Saturday, November 11, 2006

The ABZs of Boys


Dan Waber, Boys, A-Z: A Primer (2 Oct 2006)

Dan Waber, in an impressive show of technical mastery along with a soupçon or more of Oulipian spirit, has put together a solid little booklet examining the sexavigesimal structure of our written language. What he does is this: he names each boy with each letter of the alphabet in sequence, creates a simple drawing of a boy's face out of the appropriate letter of the alphabet and a few squiggles of the pen, then he writes a four- or five-line and twenty-six-word light-verse poem about that boy.
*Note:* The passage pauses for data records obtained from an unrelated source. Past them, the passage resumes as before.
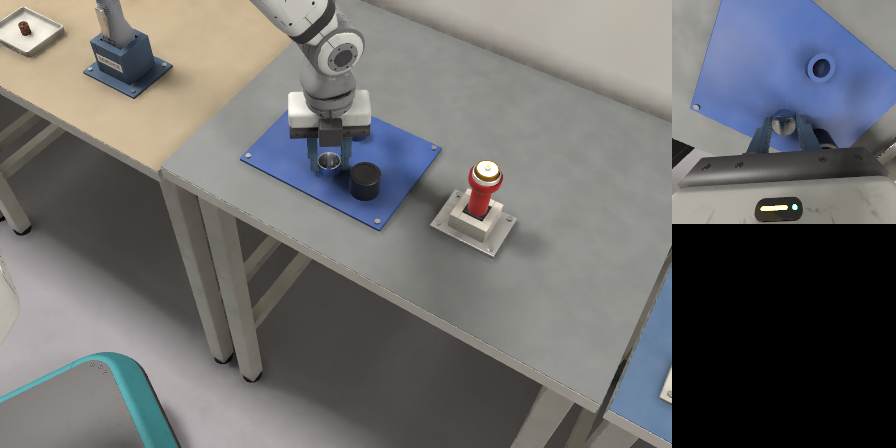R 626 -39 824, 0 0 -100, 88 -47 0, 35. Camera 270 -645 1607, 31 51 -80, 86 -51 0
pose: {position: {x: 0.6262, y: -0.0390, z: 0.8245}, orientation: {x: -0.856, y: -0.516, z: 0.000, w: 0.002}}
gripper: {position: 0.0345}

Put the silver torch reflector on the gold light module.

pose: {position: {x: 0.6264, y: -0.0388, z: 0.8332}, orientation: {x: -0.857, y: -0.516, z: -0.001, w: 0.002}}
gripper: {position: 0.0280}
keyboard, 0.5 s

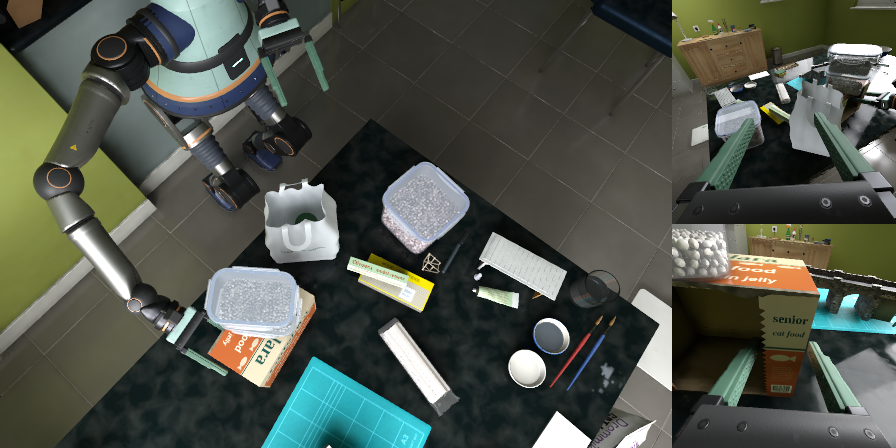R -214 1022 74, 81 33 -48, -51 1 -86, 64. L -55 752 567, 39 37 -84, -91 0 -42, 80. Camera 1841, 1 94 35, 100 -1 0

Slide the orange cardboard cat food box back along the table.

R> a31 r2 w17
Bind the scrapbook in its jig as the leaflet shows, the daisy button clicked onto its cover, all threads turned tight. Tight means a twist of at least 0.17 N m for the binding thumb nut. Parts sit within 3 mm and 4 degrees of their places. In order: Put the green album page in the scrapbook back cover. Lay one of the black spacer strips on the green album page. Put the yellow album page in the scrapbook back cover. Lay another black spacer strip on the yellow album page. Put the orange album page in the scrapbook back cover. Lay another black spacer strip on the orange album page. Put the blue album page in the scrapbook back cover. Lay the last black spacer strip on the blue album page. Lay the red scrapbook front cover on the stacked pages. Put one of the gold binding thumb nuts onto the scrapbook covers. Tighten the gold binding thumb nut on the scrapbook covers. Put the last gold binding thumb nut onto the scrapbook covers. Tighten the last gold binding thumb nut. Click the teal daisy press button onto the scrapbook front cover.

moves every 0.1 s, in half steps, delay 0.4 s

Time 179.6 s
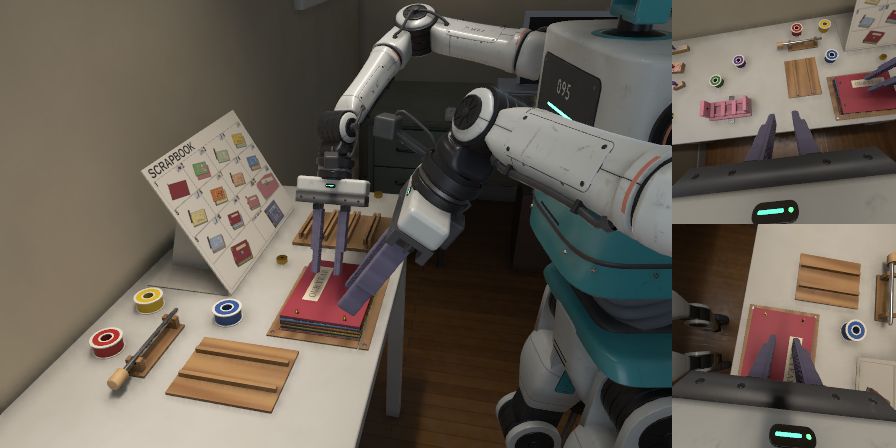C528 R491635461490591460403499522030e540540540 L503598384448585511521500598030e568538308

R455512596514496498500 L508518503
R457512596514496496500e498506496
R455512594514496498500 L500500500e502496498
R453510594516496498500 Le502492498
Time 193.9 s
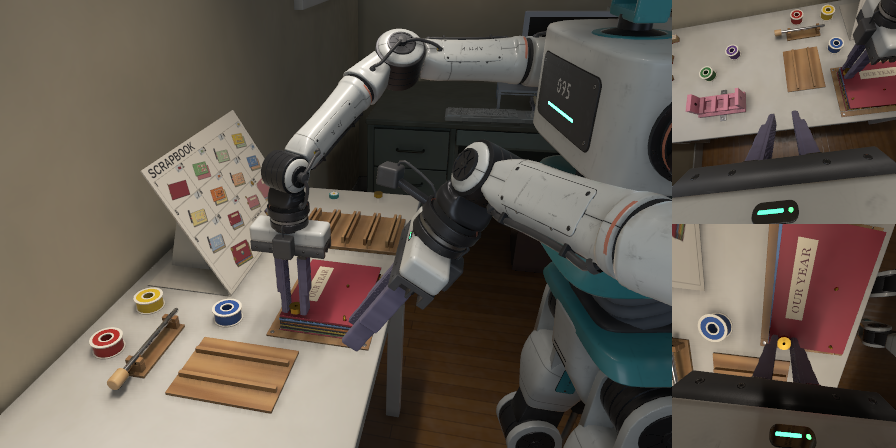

To make this more difficult is the point of each poem: to begin each word in the sexagesimal series with a different letter of the alphabet, each letter presented in alphabetical order. So Adam's poem starts "Adam builds computers," ending with "zippers," and Oliver's begins with "Oliver Plays Quiet Riot," going to the end of the alphabet and around, ending with "now."

Dan even continues the fun into his "A Bio" and to the back-cover blurb, which goes like this:

All boys come disguised, especially from girls.
Here is juicy knowledge, lessons maybe no one
previously quilled. Relax, sit tight,
uncover villains while x-raying y-chromosome zone.

Most remarkable of all, is that these little stanzas still make literal sense!